The Trotskyists’ main contribution to the Chinese Revolution was by the pen. The Maoists paid scant heed to Marxism until the late 1930s. By then, Stalin had reduced Marxist theory to a self-serving state ideology, which Mao plagiarized to boost his ’theoretical’ credentials. Wang and his comrades, in contrast, published Marxist writings in Chinese by the shelf-full, including their own creative studies and translations of the classics. In the 1970s, Wang’s memoirs were published in Beijing in a restricted edition. More recently, his study on Maoism also appeared. Before Mao’s death, the very word Trotskyism was enough to trigger a violent shock in most old cadres, but bolder thinkers took a friendlier approach after official ideology began to lose its grip in an increasingly polarized and corrupt society. Among well-known thinkers who have shown sympathy for Wang’s ideas are the former political prisoner Wang Xizhe, the party critic Liu Binyan, the philosopher Wang Ruoshui, and the woman dissident Dai Qing.
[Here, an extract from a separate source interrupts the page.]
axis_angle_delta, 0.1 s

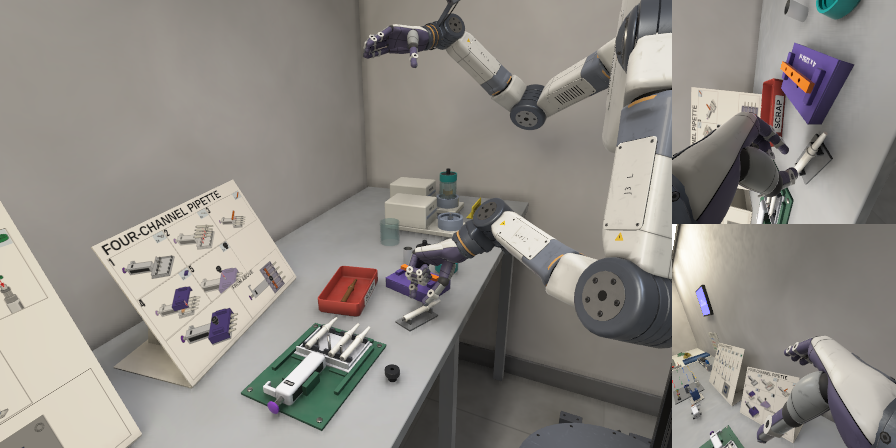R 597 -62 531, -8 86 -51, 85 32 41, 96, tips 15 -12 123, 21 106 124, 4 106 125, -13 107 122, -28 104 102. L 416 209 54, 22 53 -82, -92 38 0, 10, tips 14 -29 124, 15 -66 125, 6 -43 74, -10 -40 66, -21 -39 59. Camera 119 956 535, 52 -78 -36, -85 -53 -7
Although this list of Wang’s Chinese admirers is still short, their writings roused him to a state of high excitement.

In Britain, Wang did not directly engage in politics. However, he influenced students from China, Taiwan, Hong Kong and Southeast Asia and was revered by radical leaders of the local Chinese community, who sought his advice on their campaigns for social equity in Chinatown and against white racism.
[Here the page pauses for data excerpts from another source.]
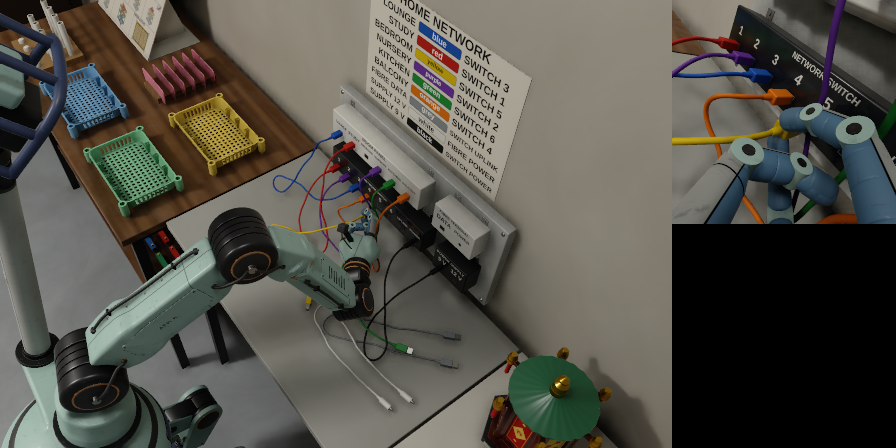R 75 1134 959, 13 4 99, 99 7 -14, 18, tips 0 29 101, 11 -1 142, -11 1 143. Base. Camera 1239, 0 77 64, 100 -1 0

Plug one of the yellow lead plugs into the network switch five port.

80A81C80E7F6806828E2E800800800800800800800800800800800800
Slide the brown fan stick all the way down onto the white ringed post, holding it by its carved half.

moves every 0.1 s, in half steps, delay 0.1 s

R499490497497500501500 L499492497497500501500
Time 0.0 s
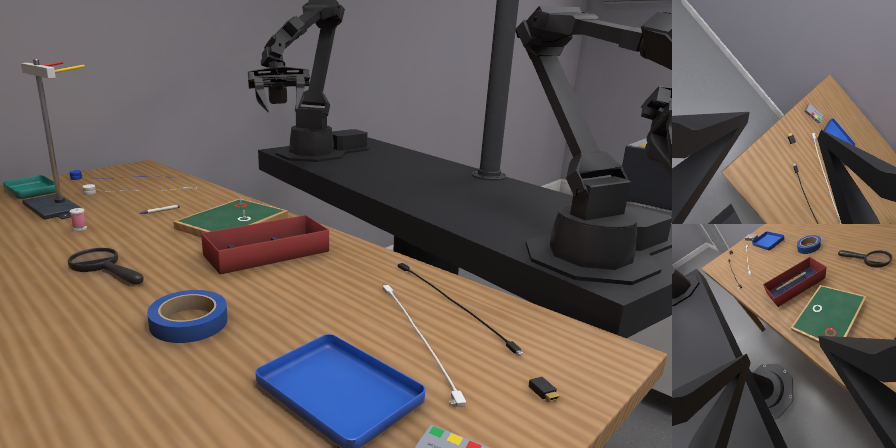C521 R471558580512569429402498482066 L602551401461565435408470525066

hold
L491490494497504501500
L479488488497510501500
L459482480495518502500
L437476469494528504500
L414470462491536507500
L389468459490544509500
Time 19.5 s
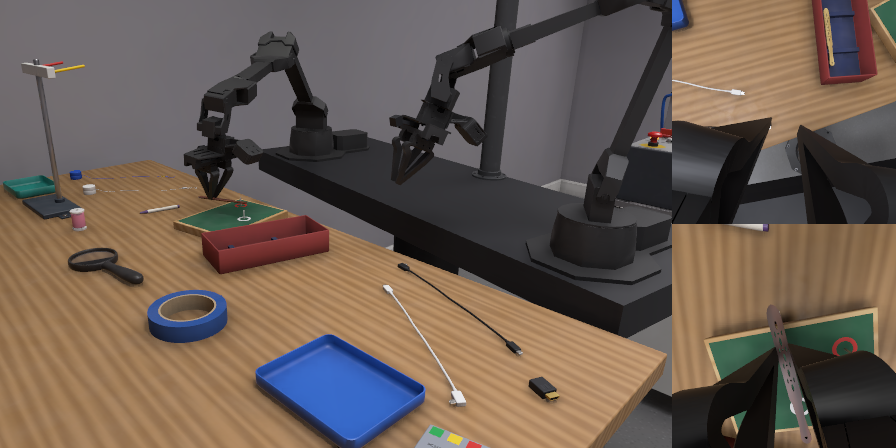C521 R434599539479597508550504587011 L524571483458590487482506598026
He was unswervingly radical but departed in almost all respects from the stereotype of the hard, narrow, unrelenting revolutionary. Friends knew him as deeply cultured, sensitive, modest, gentle, courteous, enlightened, approachable, open-minded and absolutely true, to individuals as well as to the cause. His extreme selflessness and the fortitude with which he bore numerous personal tragedies and losses lent him an almost saintly aura. He is survived by his wife in Shanghai and by two children, three grandchildren, and two great grandchildren. Dora, a sort of adopted daughter, cared for him in his old age.

Gregor Benton


Wang Fanxi was someone very special

From the mid-1970s and for a decade, I was often travelling in Asia as a young member of the Fourth International bureau. I met many activists of all ages in many countries during these trips, among them Wang Fanxi for a few times and too briefly. At that time, I read also many books on the Chinese Revolution, and very little was available from him in a language I could understand.

Because of other responsibilities, my links with Asia shrunk in the following years and unhappily, I lost contact with Chinese friends. It proved impossible for me to keep alive most of the relations I had tied during these ’Asian years’ which I found very sad, even if lately some old contacts were revived and new ones established because of common involvements in the present rise of anti-capitalist globalization struggles.
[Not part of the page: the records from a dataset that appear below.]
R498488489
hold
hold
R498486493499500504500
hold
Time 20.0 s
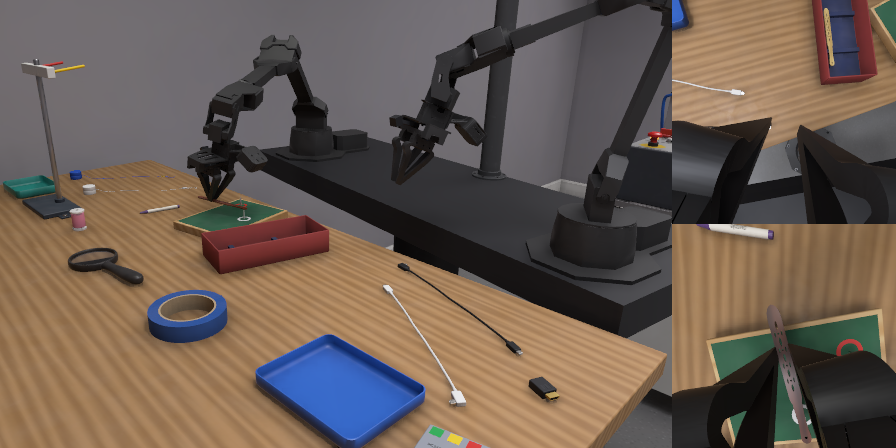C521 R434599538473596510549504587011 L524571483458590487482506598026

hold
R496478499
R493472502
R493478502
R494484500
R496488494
In these circumstances, my memory of Wang Fanxi should have slowly faded away. But it remained vivid. My wife Sally (even if she never met him) and I time and again thought "When we go to England, we shall visit him in Leeds". We never went to England. Last summer still, we were planning to go on holidays to Scotland - with a possible stopover in Leeds. Sally fell ill and there were no holidays, no stopover.

Wang Fanxi was someone very special, for us to feel such a desire to meet him again even after twenty years have passed. He was kind, human and intellectually sharp. So experienced but unpretentious and helping, able to relate equally with inexperienced youngsters (as we were at that time) in spite of the age and cultural gaps. We could learn from him and his extraordinary life, while feeling his friendship. He kept a fresh look at a changing world. With so much to say about the past, he lived in the present, caring for the new generation of Chinese activists. To use a formula those from my generation will understand the meaning of, in a factional political environment, especially in Hongkong at the time, he could keep alive an unfactional vision of realities.

These words are so often used at the time of funerals that they become ritualistic, but they do express our feelings: Wang Fanxi will not be forgotten.